Den Netzbetreibern sollten höhere Renditen von den nationalen Aufsichtsbehörden eingeräumt werden, um den Leitungsbau in Schwung zu bringen, heißt es. Gebiete, in denen eine Anbindung nicht rentabel ist, könnten auch mit EU-Mitteln finanziert werden. Energiekommissar Günther Oettinger will sich dafür mit EU-Anleihen Geld beschaffen.
Strom eine Ware wie Milch oder Butter
"Das Treffen der Staats- und Regierungschefs ist ein Durchbruch für die europäische Energiepolitik", sagte Oettinger. Strom solle fließen wie Waren und Dienstleistungen. Der Rat habe der Kommission zudem Rückendeckung gegeben, damit die EU künftig stärker in Energiefragen geschlossen mit Partnerländern auch auf anderen Kontinenten verhandeln könne.
Kein EU-Land solle nach 2015 mehr von der Gas- oder Stromversorgung abgeschnitten sein, heißt es im Abschlussdokument des Gipfels weiter. Damit wird auch auf Probleme einiger osteuropäischer Staaten angespielt, die nach einem Lieferstopp aus der Ukraine und Russland wegen fehlender Leitungen kaum Gas aus anderen Ländern beziehen konnten.
Länder wie der Inselstaat Malta, wo ein Netzanschluss sich wirtschaftlich nicht lohnen würde, können auf Unterstützung der EU hoffen. Energiekommissar Oettinger sagte "Spiegel Online", ab 2014 sollten jährlich 1 Mrd. Euro in solche Projekte investiert werden.
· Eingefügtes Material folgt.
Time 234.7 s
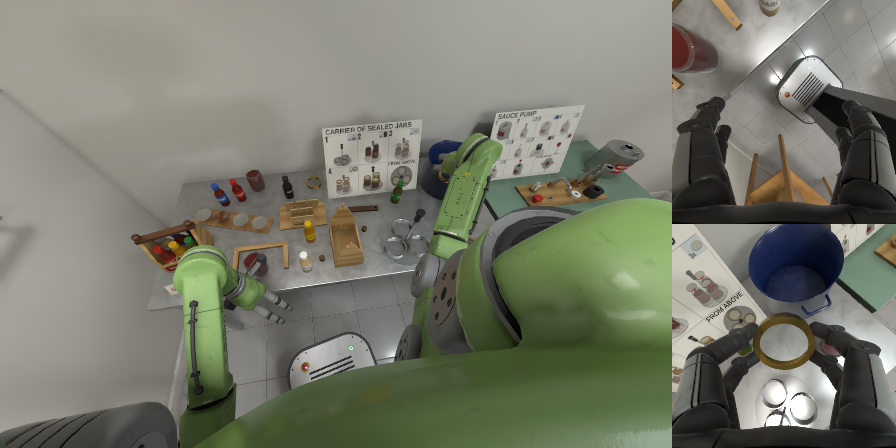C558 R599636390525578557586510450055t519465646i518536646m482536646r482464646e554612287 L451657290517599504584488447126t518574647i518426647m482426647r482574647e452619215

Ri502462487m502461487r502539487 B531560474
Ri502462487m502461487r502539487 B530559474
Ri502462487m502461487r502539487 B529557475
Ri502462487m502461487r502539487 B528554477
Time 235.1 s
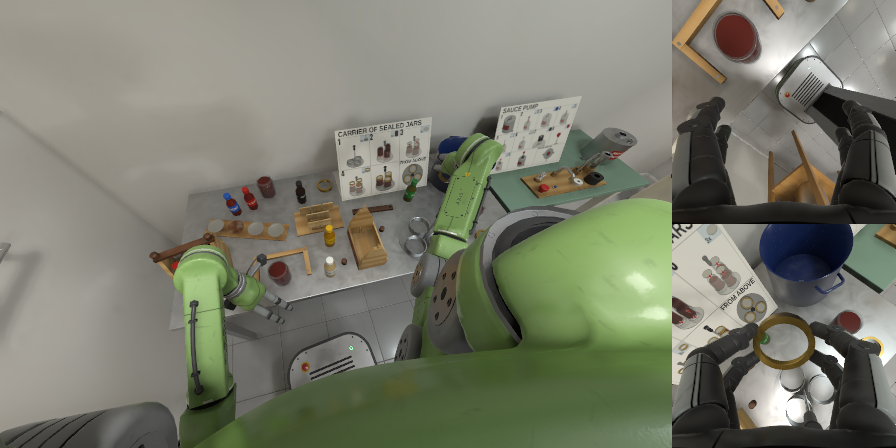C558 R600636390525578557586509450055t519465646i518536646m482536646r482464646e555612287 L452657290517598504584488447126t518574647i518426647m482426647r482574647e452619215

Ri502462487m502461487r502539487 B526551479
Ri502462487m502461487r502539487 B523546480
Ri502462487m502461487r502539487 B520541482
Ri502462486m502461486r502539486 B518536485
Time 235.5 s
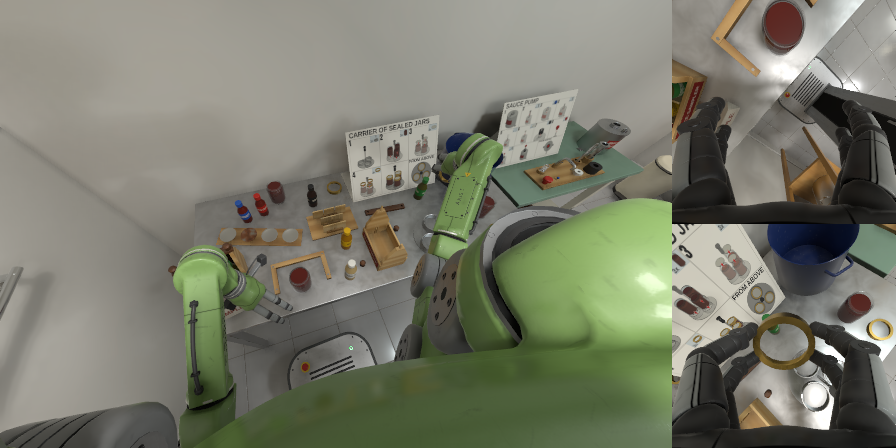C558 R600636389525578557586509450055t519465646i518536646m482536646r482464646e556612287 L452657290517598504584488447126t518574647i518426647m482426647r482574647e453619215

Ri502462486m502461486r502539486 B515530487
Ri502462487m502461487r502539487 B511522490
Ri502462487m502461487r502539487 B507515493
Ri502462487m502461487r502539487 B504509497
Für die Ausgabe von EU-Anleihen habe er die Unterstützung von Kommissionspräsident Manuel Barroso.
Leitungsbau stockt in Deutschland
Der Leitungsbau stockt nicht nur zwischen den Staaten, sondern auch innerhalb der Länder. So fehlen Deutschland über 3000 Kilometer Stromleitungen, um etwa die geplanten Windparks auf hoher See an die Industriegebiete im Westen und Süden anzubinden. Der Bundesverband der Energiewirtschaft (BDEW) verwies darauf, dass Leitungen häufig wegen bürokratischer Hindernisse und Widerstands bei Anwohnern nicht gebaut werden könnten. Klar sei aber, dass die EU nun bei den Energiethemen immer mit am Tisch sitzen werde und dies keine nationale Angelegenheit mehr sei, sagte Hauptgeschäftsführerin Hildegard Müller.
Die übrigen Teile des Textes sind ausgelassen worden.